Databricks Certified Generative AI Engineer Associate — Question 42
A Generative AI Engineer is creating an agent-based LLM system for their favorite monster truck team. The system can answer text based questions about the monster truck team, lookup event dates via an API call, or query tables on the team’s latest standings.
How could the Generative AI Engineer best design these capabilities into their system?
Answer options
- A. Ingest PDF documents about the monster truck team into a vector store and query it in a RAG architecture.

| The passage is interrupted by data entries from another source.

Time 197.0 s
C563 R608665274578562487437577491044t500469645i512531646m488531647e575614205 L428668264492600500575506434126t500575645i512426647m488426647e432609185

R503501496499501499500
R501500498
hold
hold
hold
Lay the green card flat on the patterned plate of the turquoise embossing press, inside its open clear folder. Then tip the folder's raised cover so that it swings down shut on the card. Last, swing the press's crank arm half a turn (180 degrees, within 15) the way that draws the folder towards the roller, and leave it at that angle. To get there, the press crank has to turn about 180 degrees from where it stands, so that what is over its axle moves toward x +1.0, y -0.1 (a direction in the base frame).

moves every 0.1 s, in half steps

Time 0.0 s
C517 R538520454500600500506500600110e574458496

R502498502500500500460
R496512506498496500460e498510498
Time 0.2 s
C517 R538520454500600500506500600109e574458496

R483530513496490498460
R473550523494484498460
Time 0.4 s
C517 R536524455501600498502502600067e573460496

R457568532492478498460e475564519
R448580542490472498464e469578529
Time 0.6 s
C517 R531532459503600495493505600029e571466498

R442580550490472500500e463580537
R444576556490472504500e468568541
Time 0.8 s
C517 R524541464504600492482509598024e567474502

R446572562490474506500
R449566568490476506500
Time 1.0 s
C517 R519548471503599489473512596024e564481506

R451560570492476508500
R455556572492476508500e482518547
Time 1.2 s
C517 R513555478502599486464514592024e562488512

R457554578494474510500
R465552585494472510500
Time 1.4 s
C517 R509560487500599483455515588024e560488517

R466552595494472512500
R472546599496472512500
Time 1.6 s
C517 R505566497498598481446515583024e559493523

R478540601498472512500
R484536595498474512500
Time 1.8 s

- B. Write a system prompt for the agent listing available tools and bundle it into an agent system that runs a number of calls to solve a query.
- C. Instruct the LLM to respond with “RAG”, “API”, or “TABLE” depending on the query, then use text parsing and conditional statements to resolve the query.
- D. Build a system prompt with all possible event dates and table information in the system prompt. Use a RAG architecture to lookup generic text questions and otherwise leverage the information in the system prompt.
Correct answer: B
Explanation
The correct answer, B, is optimal because it involves creating a detailed system prompt that informs the agent about the tools available, enabling it to make multiple calls to effectively solve various queries. Option A, while involving a vector store, does not fully utilize the agent's capabilities. Option C simplifies the response mechanism without leveraging the full potential of the system. Option D restricts flexibility by embedding all information in the prompt, which may not be efficient for dynamic queries.